TGIF! At least this year. In the future when you read this post on the 12th of February, it may not be a Friday.
So let’s pour a drink for future us who will most likely be in the middle of the work week.
In the meantime! We shall venture ever forward.
Today’s prompt is about putting everything we have worked on this month together.
So, a quick recap is in order, then, yes?
If you have been following along, we started with a basic narrative arc. Then we made it better! Like adding chocolate.
We added even more with the pre-inciting arc and the denouement spike. Then we moved to the characters. We gave them real backstories and a growth arc of their own.
We focused on making the minor characters important to us as a writer and to our readers. And we made the character arcs even more fun and less linear.

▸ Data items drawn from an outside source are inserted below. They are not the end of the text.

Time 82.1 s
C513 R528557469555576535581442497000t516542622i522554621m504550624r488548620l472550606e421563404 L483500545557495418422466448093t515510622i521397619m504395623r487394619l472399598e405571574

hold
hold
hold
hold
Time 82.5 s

Now, we are going to put everything together and take a look at what’s missing.
By now, your diagram should look something like this:
So what’s missing?
Can you tell?
Have a guess?
Times up! The answer we are looking for is the secondary characters!

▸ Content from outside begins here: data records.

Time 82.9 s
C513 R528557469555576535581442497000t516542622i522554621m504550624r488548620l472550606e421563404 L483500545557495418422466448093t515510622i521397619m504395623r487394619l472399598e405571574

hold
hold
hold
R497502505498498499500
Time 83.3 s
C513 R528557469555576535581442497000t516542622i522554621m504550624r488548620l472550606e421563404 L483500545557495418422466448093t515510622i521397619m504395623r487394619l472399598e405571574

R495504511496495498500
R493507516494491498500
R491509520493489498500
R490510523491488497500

Yes, we covered the protagonist and antagonist, the story itself and those minor characters like background props.
But, we need a supporting cast!
We will spend the last work day of the week (fancy way to say Friday, huh?) adding in our supporting cast. And give them an Emmy!
Add a secondary character to your arc, complete with backstory.

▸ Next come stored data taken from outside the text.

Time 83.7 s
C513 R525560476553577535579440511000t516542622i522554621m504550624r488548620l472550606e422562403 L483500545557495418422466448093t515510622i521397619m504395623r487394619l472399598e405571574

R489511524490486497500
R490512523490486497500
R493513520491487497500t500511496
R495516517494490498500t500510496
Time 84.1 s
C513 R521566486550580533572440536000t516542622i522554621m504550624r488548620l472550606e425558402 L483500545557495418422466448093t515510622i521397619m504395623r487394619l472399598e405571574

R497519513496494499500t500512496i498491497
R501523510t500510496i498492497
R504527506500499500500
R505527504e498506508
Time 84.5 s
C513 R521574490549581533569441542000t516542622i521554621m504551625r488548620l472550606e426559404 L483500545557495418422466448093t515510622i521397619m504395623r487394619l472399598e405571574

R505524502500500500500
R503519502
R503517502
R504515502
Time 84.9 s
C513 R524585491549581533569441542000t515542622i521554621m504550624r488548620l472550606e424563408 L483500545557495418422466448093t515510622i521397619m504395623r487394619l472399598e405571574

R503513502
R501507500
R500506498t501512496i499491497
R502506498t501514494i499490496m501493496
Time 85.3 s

Ahh, the ever present side kick. No story is complete without them.
Unless I decide to write an autobiography, but that’s another story.
Secondary characters are just as important as the main characters. These little guys are the catalyst that helps our hero reach the heights, and picks them up when they fall.
In fact, I want you to do something that is completely against everything you have ever learned about character creation.
You need to unlearn in order to move forward. There is a quote about that somewhere, but I can’t find it right now. Moving on!
When you stop seeing your supporting characters as secondary, they will begin to come to life on their own.
Think about the Lord of the Rings. Frodo is the protagonist, Sauron is the antagonist.
Technically, that makes all the other characters secondary. Gandalf and Legolas and Aragorn are all secondary characters.
How do you feel about Samwise? Gollum? Do you think they are secondary?
Of course not. They are just as primary as Frodo. The entire cast is. And that is why the story is so great. Same with Harry Potter.
These are stories that will stand the test of time, over and over, because the characters are what we resonate with.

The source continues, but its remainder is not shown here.